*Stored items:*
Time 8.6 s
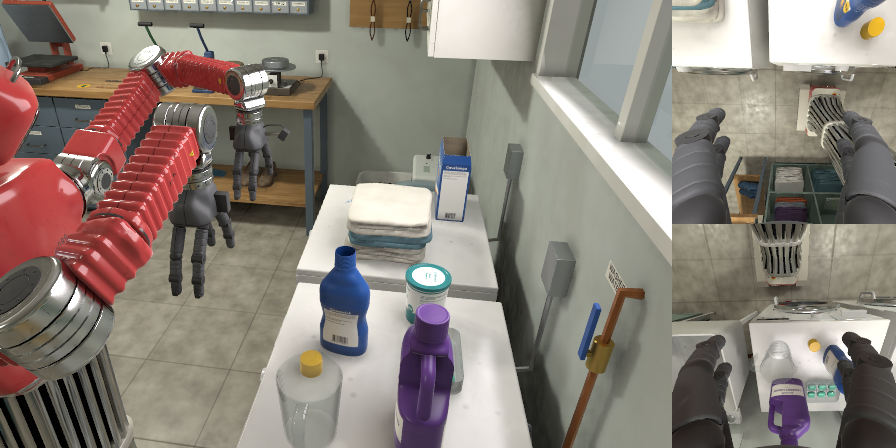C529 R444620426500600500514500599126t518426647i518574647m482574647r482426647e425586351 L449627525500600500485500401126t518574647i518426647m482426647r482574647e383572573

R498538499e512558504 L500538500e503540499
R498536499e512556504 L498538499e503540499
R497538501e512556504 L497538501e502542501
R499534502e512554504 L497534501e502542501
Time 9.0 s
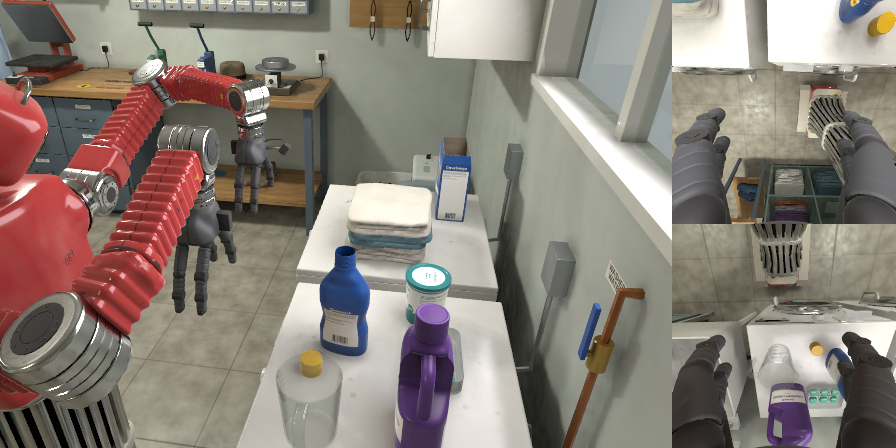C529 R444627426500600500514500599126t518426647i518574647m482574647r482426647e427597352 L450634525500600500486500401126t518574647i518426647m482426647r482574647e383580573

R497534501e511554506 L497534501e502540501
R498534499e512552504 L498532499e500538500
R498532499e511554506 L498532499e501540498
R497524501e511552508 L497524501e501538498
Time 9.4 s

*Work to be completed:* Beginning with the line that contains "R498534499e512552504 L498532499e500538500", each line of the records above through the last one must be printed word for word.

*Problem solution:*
R498534499e512552504 L498532499e500538500
R498532499e511554506 L498532499e501540498
R497524501e511552508 L497524501e501538498
Time 9.4 s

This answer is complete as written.